Otra cuestión no menor es la importancia que tienen estas empresas en la competencia tecnológica que se da entre EE.UU. y China. En 2020 Mark Zuckerberg se presentó en una audiencia sobre legislación antimonopólica en el Congreso de su país. Allí defendió la necesidad de permitir que las empresas norteamericanas siguieran creciendo: «Creemos en valores como democracia, competencia, inclusión y libertad de expresión, sobre los que se construyó la economía norteamericana». Y agregó: «no hay garantía de que nuestros valores ganarán. Por ejemplo, China está construyendo su propia versión de internet enfocada en ideas muy diferentes y están exportando su visión a otras partes del mundo». En otras palabras, Zuckerberg advertía que los competidores chinos no tenían obstáculos para crecer en ese país –algo que no es tan cierto– y podrían ganar la carrera. Pese a estos argumentos algo parece estar cambiando
Cambio de tendencia
Los argumentos en favor de la autorregulación de las grandes tecnológicas han perdido fuerza en las últimos años. Una de las causas principales ha sido el escándalo de Cambridge Analytica que llevó al establishment de EE.UU. –tanto político, como mediático– a temer por el crecimiento de un Frankenstein incontrolable.
Más recientemente la nueva legislación europea, pensada para habilitar espacio a capitales locales, multiplicó sanciones y multas contra empresas estadounidenses. Este cambio permitió canalizar también las quejas de quienes sufren la asfixia de las grandes corporaciones también en EE.UU. y avanzar con las demandas. En algunos casos los fiscales de diversos estados han tomado la iniciativa con juicios; uno de los más resonantes es contra Meta por los efectos de Instagram sobre la salud mental de los jóvenes.
Así se han acumulado numerosos juicios contra Amazon, Alphabet, Meta y Apple por prácticas contra la competencia y por generar adicción, violar la privacidad, cobrar comisiones excesivas o evadir impuestos. También se han multiplicado multas por miles de millones de dólares que se acumulan sinr mella en las prácticas de estas empresas.

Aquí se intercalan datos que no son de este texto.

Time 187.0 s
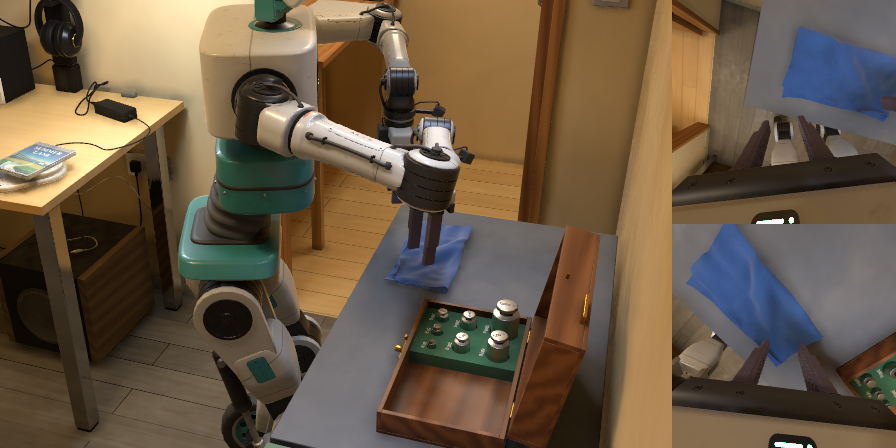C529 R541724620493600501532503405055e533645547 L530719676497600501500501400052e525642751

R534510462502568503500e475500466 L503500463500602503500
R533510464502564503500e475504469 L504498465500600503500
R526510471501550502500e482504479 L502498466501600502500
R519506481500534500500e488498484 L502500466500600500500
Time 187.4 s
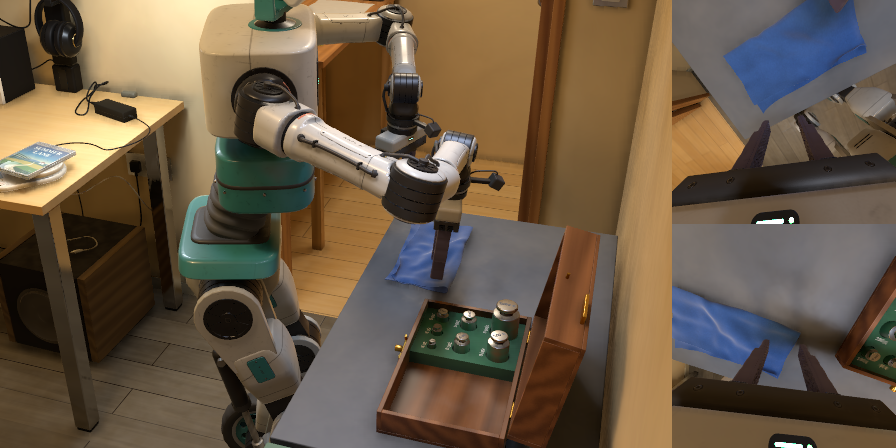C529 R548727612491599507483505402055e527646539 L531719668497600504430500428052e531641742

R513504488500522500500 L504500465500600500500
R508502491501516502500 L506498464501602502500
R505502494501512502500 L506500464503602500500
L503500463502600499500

Este caso puede habilitar medidas más drásticas previstas por la ley antimonopólica de EE.UU. como obligar a las corporaciones a abrirle sus feudos digitales a otras empresas competidoras. Pero también puede ocurrir –este es el gran miedo de las corporaciones– que los obliguen a dividirse. Un caso que se recuerda es el AT&T que en 1982 debió dividirse en ocho unidades desconectadas entre sí.
Una ley vieja pero actual
La legislación «antitrust» de EE.UU. aplicada ahora en el fallo contra Google, es de 1890. Desde hace décadas se discute la necesidad de realizar cambios y el eje del debate es si la existencia de monopolios aumenta o no los precios finales para los consumidores. Esta discusión no parecía pertinente para empresas cuyos servicio parece, a priori, gratuito. Sin embargo, la voracidad con la que compran o imitan a sus competidores ha obligado a ampliar la mirada: es que gracias a esos servicios controlan negocios multimillonarios como el publicitario, la producción audiovisual, la logística, videojuegos y ventas al por menor.

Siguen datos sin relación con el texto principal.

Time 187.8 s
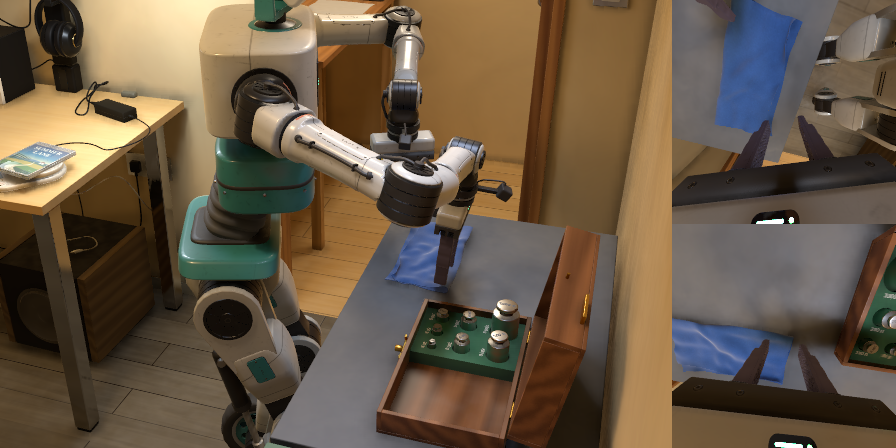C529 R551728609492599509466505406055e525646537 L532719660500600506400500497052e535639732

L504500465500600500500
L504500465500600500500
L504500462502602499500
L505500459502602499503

El riesgo de abrir el debate por una nueva legislación que conciba a los monopolios de una manera más amplia es que el poder de lobby de estas empresas empuje leyes en el sentido contrario o con grietas que les permitan continuar sus rentables prácticas. Ahora habrá que ver si la justicia obliga a que el buscador de Google se transforme en una empresa separada de aquella que desarrolla el navegador Chrome o el Sistema Operativo Android. Sería un cambio de tendencia fuerte, pero tampoco está claro si alcanzaría para que se haga algo similar con los demás juicios activos.
En cualquier caso las otras corporaciones que enfrentan demandas similares están atentas a cómo se desarrolla un caso capaz de abrir las compuertas a una intervención más profunda. La justicia y la política pueden estar ante una de sus últimas posibilidades de controlar un Frankenstein capaz de desafiarlo.